A new temperature data synthesis as an improved benchmark to model the Last Interglacial climate

Abstract
The Last Interglacial (LIG, 129-116 thousand of years BP, ka) offers an opportunity to assess the effect of warmer-than-present-day polar climate on climate-sensitive parts of the Earth system. However, mainly because aligning records from different archives and from different parts of the world is not trivial, a spatio-temporal picture of LIG temperature changes is difficult to obtain.

I will present the first LIG compilation of high-latitude temperature changes associated with a coherent temporal framework built between 47 ice core and marine sediment records and the associated four data-based time slices with temperature anomalies (compared to present-day conditions) for 115, 120, 125 and 130 ka. They provide improved benchmarks to perform climate model-data comparison exercises.

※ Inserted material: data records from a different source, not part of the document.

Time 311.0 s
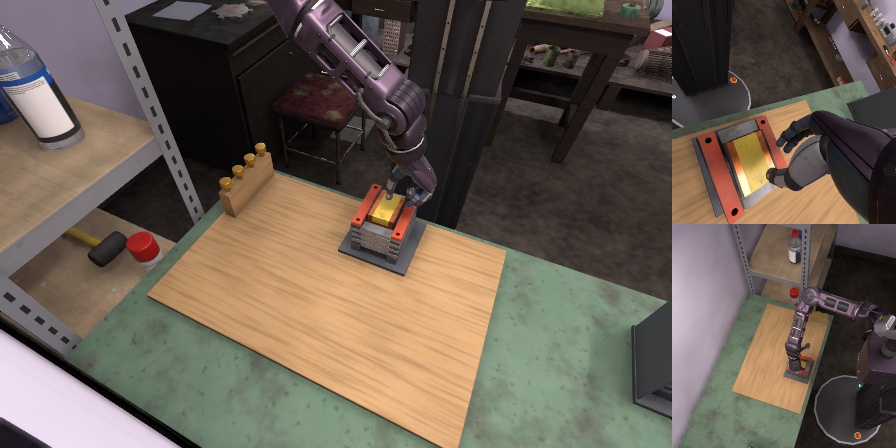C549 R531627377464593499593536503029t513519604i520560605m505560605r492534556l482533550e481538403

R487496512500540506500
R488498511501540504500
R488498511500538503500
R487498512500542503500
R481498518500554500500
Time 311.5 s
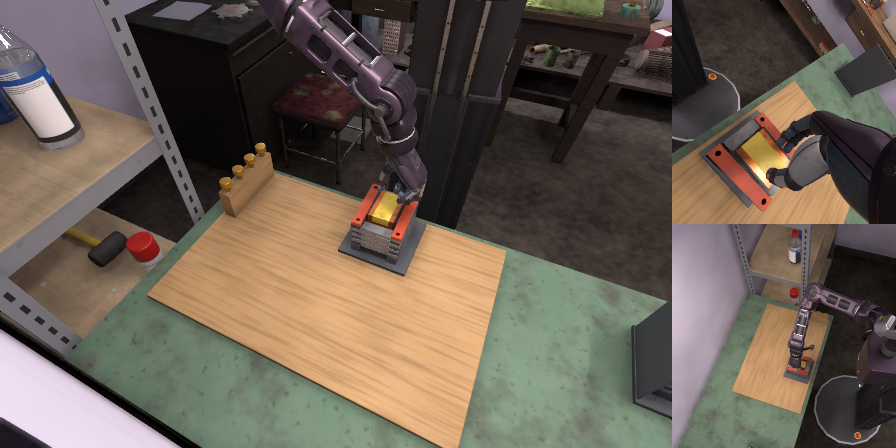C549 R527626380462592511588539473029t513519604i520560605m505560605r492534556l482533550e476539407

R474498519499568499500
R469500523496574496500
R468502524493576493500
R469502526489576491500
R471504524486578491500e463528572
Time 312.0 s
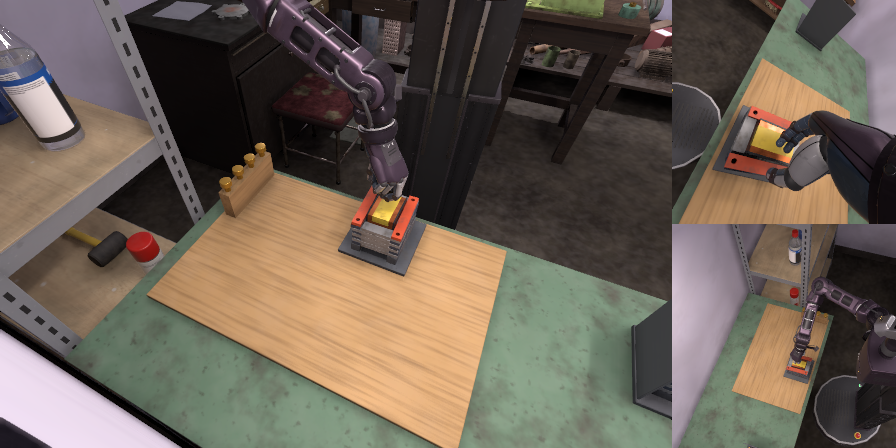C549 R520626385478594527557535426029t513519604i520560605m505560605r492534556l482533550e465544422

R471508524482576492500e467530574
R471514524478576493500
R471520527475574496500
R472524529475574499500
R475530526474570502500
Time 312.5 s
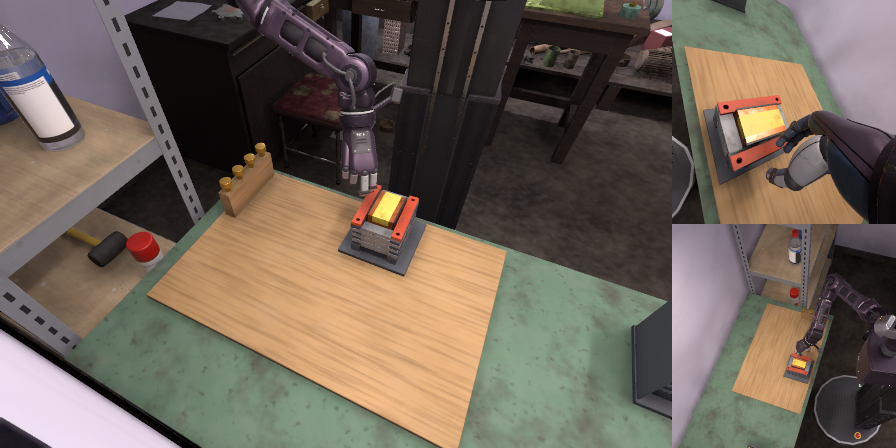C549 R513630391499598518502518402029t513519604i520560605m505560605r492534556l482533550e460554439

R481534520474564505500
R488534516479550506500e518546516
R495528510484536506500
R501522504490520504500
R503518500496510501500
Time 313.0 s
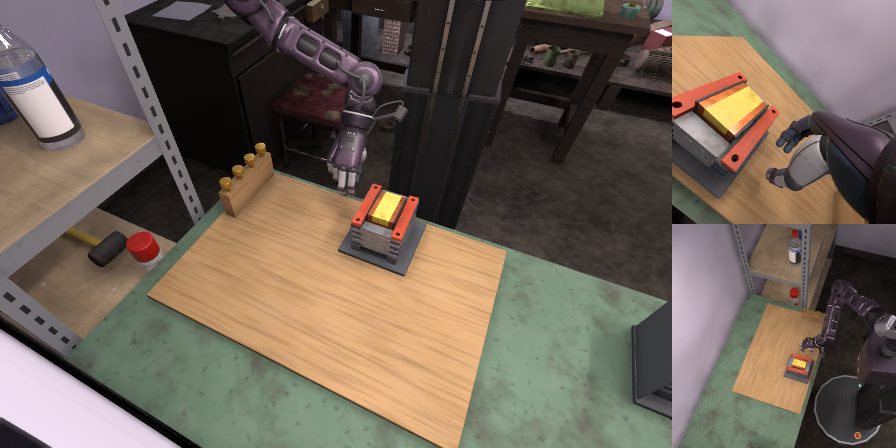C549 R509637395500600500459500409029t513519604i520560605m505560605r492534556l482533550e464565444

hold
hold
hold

In particular, I will discuss a comparison of the 130 ka data-based time slice with the surface temperatures simulated by two General Circulation Models (GCM; CCSM3 and HadCM3) as part of the PMIP3 2012 General Meeting. This exercise highlights that the two GCMs predict warmer-than-present-day conditions earlier than documented in the North Atlantic, while neither model is able to produce the reconstructed early Southern Ocean and Antarctic warming. It strongly suggests that important processes were missing in the set-up of those model experiments.

I will finally show that by including realistic freshwater forcing in HadCM3 to account for the early melting of the Northern Hemisphere ice sheets, we are now able to simulate the asynchronous pattern observed between the two hemispheres in the 130 ka data-based time slice. Our new 130 ka simulations also suggest that the Antarctic surface temperatures are better reproduced when accounting, in addition to a realistic freshwater forcing, for the disintegration of the West Antarctic Ice sheet.